Generate code for the following three-address statements assuming stack allocation where register SP points to the top of the stack.

call p
call q
return
call r
return
return

Answer

100:  LD SP, #stackStart
108: ADD SP, SP, #psize
116:  ST *SP, #132
124:  BR pStart
132:  SUB SP, SP, #psize
140:  ADD SP, SP, #qsize
148:  ST *SP, #164
156:  BR qStart
164:  SUB SP, SP, #qsize
172:  BR **SP

8.3.2

Generate code for the following three-address statements assuming stack allocation where register SP points to the top of the stack.

  1. x = 1
  2. x=a
  3. x = a + 1
  4. x = a+b
  5. The two statements
    • x = b * c
    • y = a + x

8.3.3

Generate code for the following three-address statements again assuming stack allocation and assuming a and b are arrays whose elements are 4-byte values.

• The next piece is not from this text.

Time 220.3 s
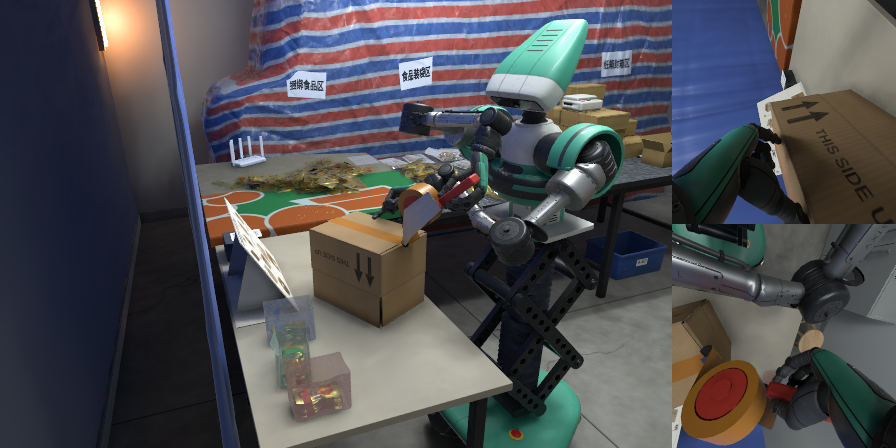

  1. The four-statement sequence

     x = a[i]
     y = b[j]
     a[i] = y
     b[j] = x
  2. The three-statement sequence

     x = a[i]
     y = b[i]
     z = x * y
  3. The three-statement sequence

     x = a[i]
     y = b[x]
     a[i] = y

Note

1. 指令长度

120:  ST 364, #140
132:  BR 200
140:  ACTION2

图 8-4 部分代码

  • 每行指令前面的标号代表了这行代码的起始位置(即偏移量),和下一行指令的标号差代表这行指令的长度。
  • 第一行有 1 个指令和 2 个常量,所以指令长度是 12,同理第二行有 1 个指令和 1 个常量,所以长度为 8.
100:  LD, SP, #600
108:  ACTION1
128:  ADD SP, SP, #msize
136:  ST *SP, #152

图 8-6 部分代码

  • 由于 SP 不占空间,所以上图中的几行指令长度均为 8。